Menos explícita, mas não contraditória, é a posição do arcebispo Silvestre (Stojčev) de Belgorod, reitor da academia de Kiev e vigário da metrópole da capital. Em um podcast publicado em 18 de setembro, o bispo, pertencente à Igreja não autocefala, defende a possibilidade de um reconhecimento pleno de autocefalia para a Igreja de Onufrio, a ser obtido mediante diálogo com Moscou e Constantinopla. Partindo das decisões radicais aprovadas pelo Concílio de Feofaniya (Kiev), celebrado em 27 de maio de 2022, o prelado considera que, após a “venda” da Igreja russa em favor de Putin, não há outro caminho senão avançar em direção à plena autonomia.

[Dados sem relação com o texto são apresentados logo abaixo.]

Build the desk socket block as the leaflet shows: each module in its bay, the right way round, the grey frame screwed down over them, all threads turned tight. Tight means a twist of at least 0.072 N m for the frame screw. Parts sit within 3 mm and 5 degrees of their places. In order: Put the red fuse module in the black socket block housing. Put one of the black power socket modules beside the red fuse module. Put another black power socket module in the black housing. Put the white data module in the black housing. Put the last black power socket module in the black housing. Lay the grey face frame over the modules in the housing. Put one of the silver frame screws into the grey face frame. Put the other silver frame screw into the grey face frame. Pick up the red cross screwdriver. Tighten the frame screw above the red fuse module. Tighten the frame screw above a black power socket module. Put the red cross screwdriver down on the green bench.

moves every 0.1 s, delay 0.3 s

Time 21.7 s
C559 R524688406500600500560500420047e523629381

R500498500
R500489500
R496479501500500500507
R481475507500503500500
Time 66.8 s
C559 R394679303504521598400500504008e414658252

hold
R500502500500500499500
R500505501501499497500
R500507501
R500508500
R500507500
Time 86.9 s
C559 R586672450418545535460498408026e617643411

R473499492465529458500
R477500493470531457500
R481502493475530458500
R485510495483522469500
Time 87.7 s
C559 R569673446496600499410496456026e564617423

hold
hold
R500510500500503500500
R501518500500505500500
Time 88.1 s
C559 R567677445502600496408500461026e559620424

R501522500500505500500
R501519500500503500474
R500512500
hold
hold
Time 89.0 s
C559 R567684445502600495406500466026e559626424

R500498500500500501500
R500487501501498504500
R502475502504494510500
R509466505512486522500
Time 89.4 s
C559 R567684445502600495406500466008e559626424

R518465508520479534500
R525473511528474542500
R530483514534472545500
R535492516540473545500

A posição desencadeou um tumulto e fez emergir aquela parte da Igreja de Onufrio que ainda está alinhada com Cirilo de Moscou, que denuncia perseguição e considera intolerável dialogar com quem apoia o cisma provocado por Bartolomeu de Constantinopla. Uma postura que, na prática, considera o Concílio irrelevante e deslegitima a condenação explícita de Onufrio à agressão russa. Além disso, ela justifica indiretamente a recente lei e as decisões canonicamente incorretas tomadas pelo Sínodo de Moscou sobre as dioceses dos territórios ocupados, contradizendo a prática de Igrejas próximas, como as polonesa, sérvia, búlgara e georgiana, que, embora não aceitem a autocefalia de Epifânio, continuam em plena comunhão com Constantinopla.